Thursday, September 1, 2005

The Rostrum, 5.11c

We knocked off three big routes in a row this weekend. We started with The Prow on Washington's Column, an 11-pitch aid route just to the right of the actual prow of the rock. With Alex's commitment to speed climbing, we made some dicey hook moves in old pin scars resulting in a number of three-foot falls.

Alex took a big whipper while shuffling blue and purple TCU's, each on an aider, up a micro crack. He had just taken out the blue to move it up when his purple failed. A yellow TCU caught his fall. The continuous aid isn't really our thing. We did the route mostly as training for the upper half of The Nose. But the line is pretty stunning. We finished in eight hours.

On Saturday, we slept in a little and went to the Rostrum to climb the eight-pitch North Face. It has some of the most amazing cracks in the Valley and is of the same grade as (but easier than) Astroman. Seven hard pitches, including three 5.11's, lead to a roof where the 12b "Alien" or a 5.9 off-width leads to the summit.

I followed the crux 11c finger crack without falling but failed miserably when seconding the awful 10a off-width higher up. The highlight of the climb was the overhanging 11b hands pitch near the top, which I led. The most excitement came lower, on the 10d fifth pitch. I was still hoping for an onsight of the route when I started into this pitch but was feeling drained as I moved into a lie-back around a roof near the top. My last piece was a long sling through an old piton ten feet below me and I went for a small cam while I was in the crux of the 10d. My fingers, wedged in the crack under the roof, entered another world of pain. My arms were fully extended and my head made big, full rotations under the roof to look for smear placements for my left and right foot below.

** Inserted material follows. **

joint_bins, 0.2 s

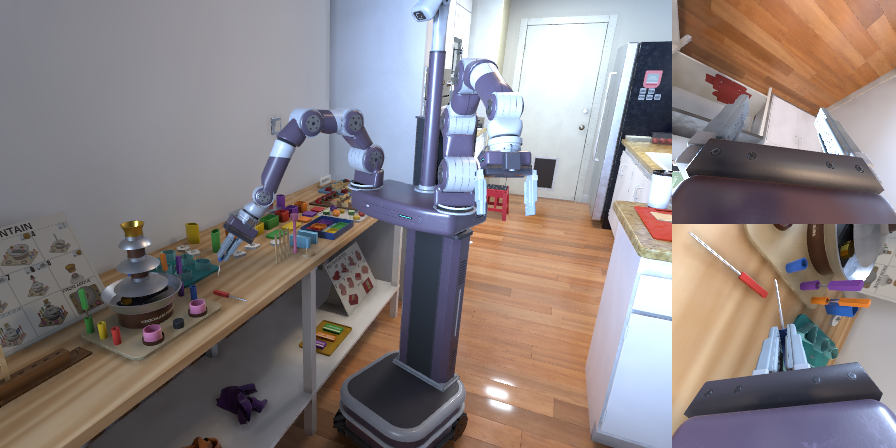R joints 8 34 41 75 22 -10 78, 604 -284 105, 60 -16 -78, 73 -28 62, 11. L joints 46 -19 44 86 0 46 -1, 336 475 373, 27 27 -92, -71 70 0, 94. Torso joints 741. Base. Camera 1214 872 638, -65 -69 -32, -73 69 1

Seeing me struggle for protection, Alex shouted up, "Just go for it!" The fall would be clean, so I closed my eyes, forced in a breath, and went for the anchor, about seven moves up. By move three, I was belching out roars of exhaustion. On move four, I almost wrenched my shoulder out of socket. Then it eased up and I managed to throw my left foot onto the belay ledge and roll onto it, about 20 feet above the piton.

On Sunday, we climbed Steck-Salathe on Sentinel Dome, the long, wide-crack Valley standard. The mental crux, if not the hardest, is called "the Narrows," which involves going into a cave, working yourself into a 5.9 squeeze chimney and squirming for fifty feet. There's no way to cheat up it and very little you can do if granite walls 15 inches apart gives you claustrophobia. For Alex to lead it, we stripped him down to nothing but a harness, a #4 cam, and a couple carabiners for the anchor.

We went off route on pitch 12 but got summit fever and decided to just climb for the top. We joined the Chouinard-Herbert for the final pitches to the top.